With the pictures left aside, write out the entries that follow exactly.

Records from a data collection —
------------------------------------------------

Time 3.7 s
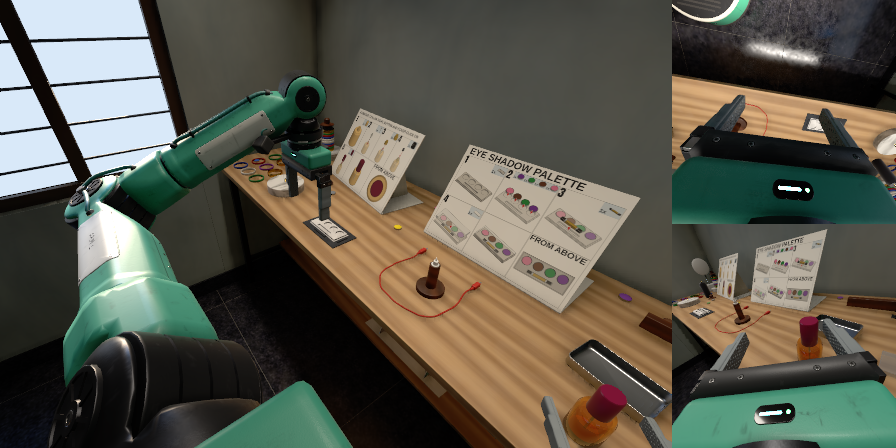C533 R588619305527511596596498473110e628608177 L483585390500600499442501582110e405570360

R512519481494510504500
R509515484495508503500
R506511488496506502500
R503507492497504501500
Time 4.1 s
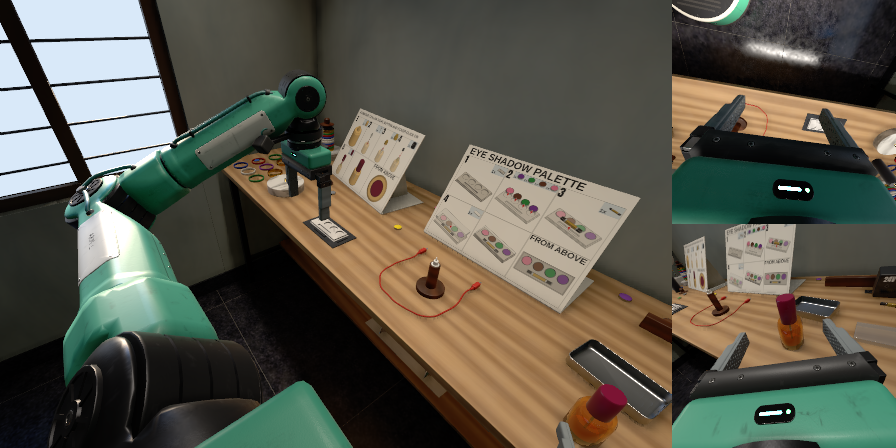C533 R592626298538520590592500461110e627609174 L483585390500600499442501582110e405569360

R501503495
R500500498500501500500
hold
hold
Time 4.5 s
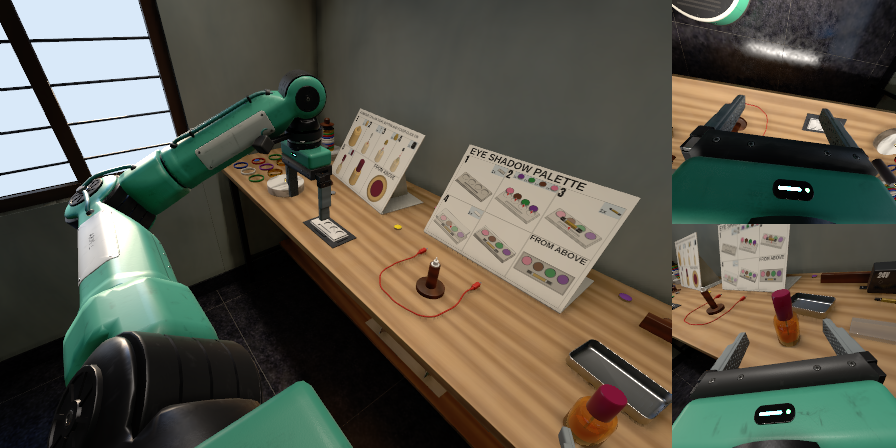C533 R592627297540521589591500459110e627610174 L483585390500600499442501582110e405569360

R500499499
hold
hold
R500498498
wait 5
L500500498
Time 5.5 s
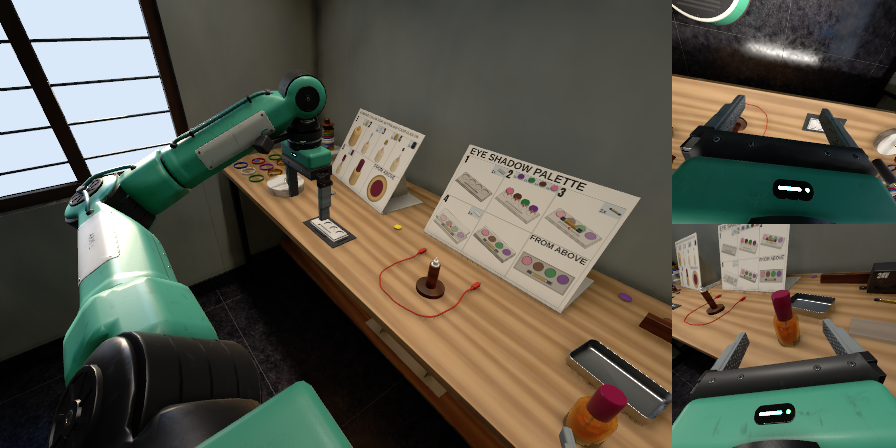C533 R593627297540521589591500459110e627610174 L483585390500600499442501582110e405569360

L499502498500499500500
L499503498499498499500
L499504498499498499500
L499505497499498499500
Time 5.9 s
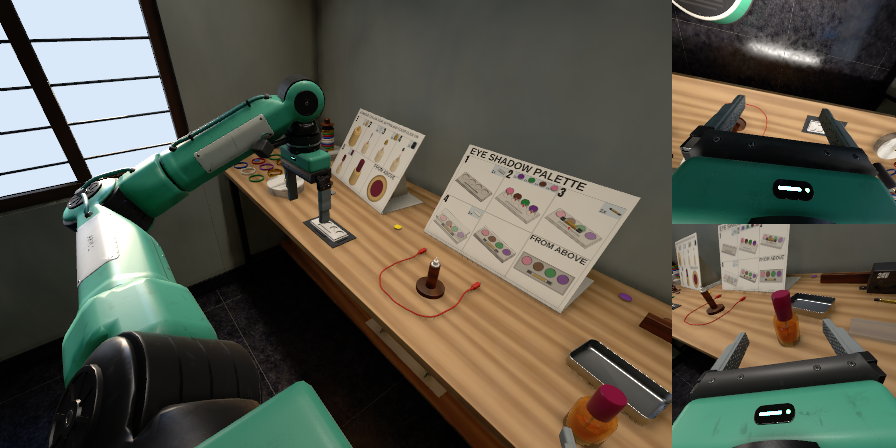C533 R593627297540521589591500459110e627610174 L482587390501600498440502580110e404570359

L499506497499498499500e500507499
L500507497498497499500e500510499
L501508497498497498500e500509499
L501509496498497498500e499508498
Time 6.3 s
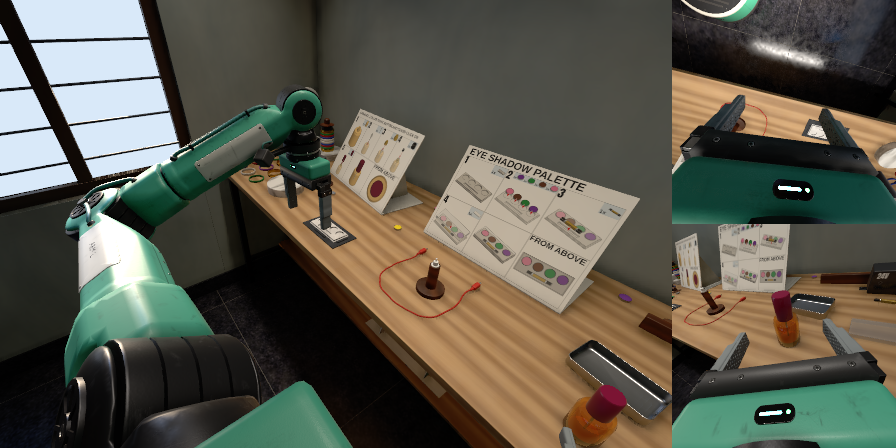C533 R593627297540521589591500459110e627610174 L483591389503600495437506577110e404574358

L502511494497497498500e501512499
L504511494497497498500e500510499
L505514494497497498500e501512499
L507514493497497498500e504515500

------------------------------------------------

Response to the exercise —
Time 3.7 s
C533 R588619305527511596596498473110e628608177 L483585390500600499442501582110e405570360

R512519481494510504500
R509515484495508503500
R506511488496506502500
R503507492497504501500
Time 4.1 s
C533 R592626298538520590592500461110e627609174 L483585390500600499442501582110e405569360

R501503495
R500500498500501500500
hold
hold
Time 4.5 s
C533 R592627297540521589591500459110e627610174 L483585390500600499442501582110e405569360

R500499499
hold
hold
R500498498
wait 5
L500500498
Time 5.5 s
C533 R593627297540521589591500459110e627610174 L483585390500600499442501582110e405569360

L499502498500499500500
L499503498499498499500
L499504498499498499500
L499505497499498499500
Time 5.9 s
C533 R593627297540521589591500459110e627610174 L482587390501600498440502580110e404570359

L499506497499498499500e500507499
L500507497498497499500e500510499
L501508497498497498500e500509499
L501509496498497498500e499508498
Time 6.3 s
C533 R593627297540521589591500459110e627610174 L483591389503600495437506577110e404574358

L502511494497497498500e501512499
L504511494497497498500e500510499
L505514494497497498500e501512499
L507514493497497498500e504515500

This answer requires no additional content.